Re: Reducing Memory Usage ( under 10%)
by BrowserUk (Pope) on Jul 16, 2004 at 09:52 UTC

    Okay. This is just a skeleton, but this creates 50,000 Bus objects, and gives each of them 33 x 80-byte timetables. All are individually getable and setable. All fully OO (externally).

    Total data: 50,000 * 33 * 80 = 125 MB.

    Total process memory consumed: 140 MB.

    Adding methods to manipulate the data is just a case of each method calling the get() routine and then splitting the data into it's constituent bits to manipulate. Trading a little time for memory.

    Or if you need text-key access to your buses using a hash pushes it to 150 MB.

    Examine what is said, not who speaks.
    "Efficiency is intelligent laziness." -David Dunham
    "Think for yourself!" - Abigail
    "Memory, processor, disk in that order on the hardware side. Algorithm, algoritm, algorithm on the code side." - tachyon
Re: Reducing Memory Usage
by mhi (Friar) on Jul 16, 2004 at 09:21 UTC
    Since you say that the file size has increased from 5 to 125MB, I'll just guess it won't stop there... So, yes, a Database would be the way to go.

    If that is not feasible, you might want to create a sort-file from your original data that consists of the sorting criteria in a directly (ascii-)sortable fixed-length format starting at the beginning of the line and the original data afterwards, separated by a delimiter.
    This file can then be sorted by any simple sort program. (if you're on a unix box or have cygwin available, 'sort' should do the job easily and you can tweak the buffer size it uses for optimum performance on your box. After all, sorting files is exactly what it was written for!)
    After sorting, just filter out the sorting info and the delimiter again and you have your sorted data.

      That sounds interesting, but I believe before starting that I will definitely go the database way.
      The size is likely to come to an end at 150 to 175 MByte.
      Thank You all for you answers. Anyway I am aware that Perl likes to be slightly !thriftless! when it comes to memory usage. Nevertheless would I like to know if there are any techniques known in Perl to reduce memory usage, (apart from those helping to avoid memory leaks).
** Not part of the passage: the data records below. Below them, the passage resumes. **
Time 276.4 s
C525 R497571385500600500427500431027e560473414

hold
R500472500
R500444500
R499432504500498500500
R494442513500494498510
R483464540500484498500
Does anyone around know any links, documentation, books about this and closely related problems?
        Your selected algorithm is the best way to control Perl's memory usage.

        First, I might suggest that you decode the "wierd" date in your file ONE time, by going through the large file once, and rewriting it to a new file with the "proper" date.
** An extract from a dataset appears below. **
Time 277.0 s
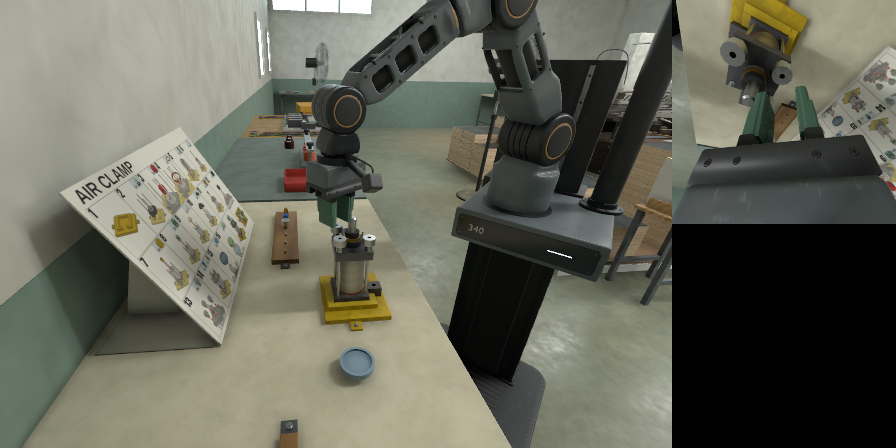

        Second, if your Perl program is just a sorting thing, (or that is at least a major function of it), then if it's a big enough problem, purchasing a dedicated specialized sort program for your OS might be a better investment. Syncsort is such a product that may fit your needs. There are versions for Windows and for most important flavors of UNIX.
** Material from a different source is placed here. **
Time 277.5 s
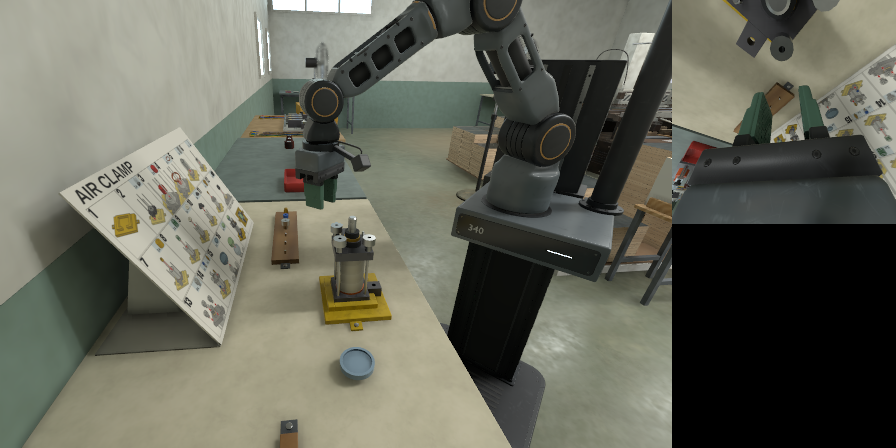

      I completely agree with you (mhi). Imagine a few months
      later, you loading a 200,300 or 400 MB file in the
      memory... It's crazy!
      There is so many free databases, like mysql. You should
      think carefully about it.

Re: Reducing Memory Usage
by Jonathan (Curate) on Jul 16, 2004 at 08:43 UTC
    Have you thought of using DBD:SQLite? it comes with a self contained database and is said to be rather fast. Might be what you need
Re: Reducing Memory Usage
by Anonymous Monk on Jul 16, 2004 at 07:26 UTC
    Not to put everything to memory. You need database.
      Yep I know would be right what I want but my company does not like that, as it is believed (and true) to take a lot of time for administration.
        If your company is unwilling to use the right too for the job, then you're out of luck. As for administration - no, it doesn't take much, if the database is dedicated to this program of yours and doesn't allow remote access. And even if it does take "a lot of time" you need to weigh that up against the costs of continuing as you are. And against the costs when your dataset grows even further.
        If your company doesn't want to use a database because it's too expensive, then they should have no problem in deciding for the cheaper option of getting the machine 2GB of RAM so that it can do the job required. 2GB of RAM can't cost much, can it? Not when you compare it to the time taken and expense of administering a database.
        How much time goes to administrate a 125 Mb textfile?
        Sorry if I'm missing something, but it's EASY AND FREE to setup a mySQL database. I did it on my laptop in under half-an-hour. Then you can create indexes and sort efficiently and yada..yada..yada. Besides, SQL is a helluvalot easier to learn than Perl.
Re: Reducing Memory Usage
by BrowserUk (Pope) on Jul 16, 2004 at 07:42 UTC

    Whats the average length of string, and how many are there in your 125 MB file?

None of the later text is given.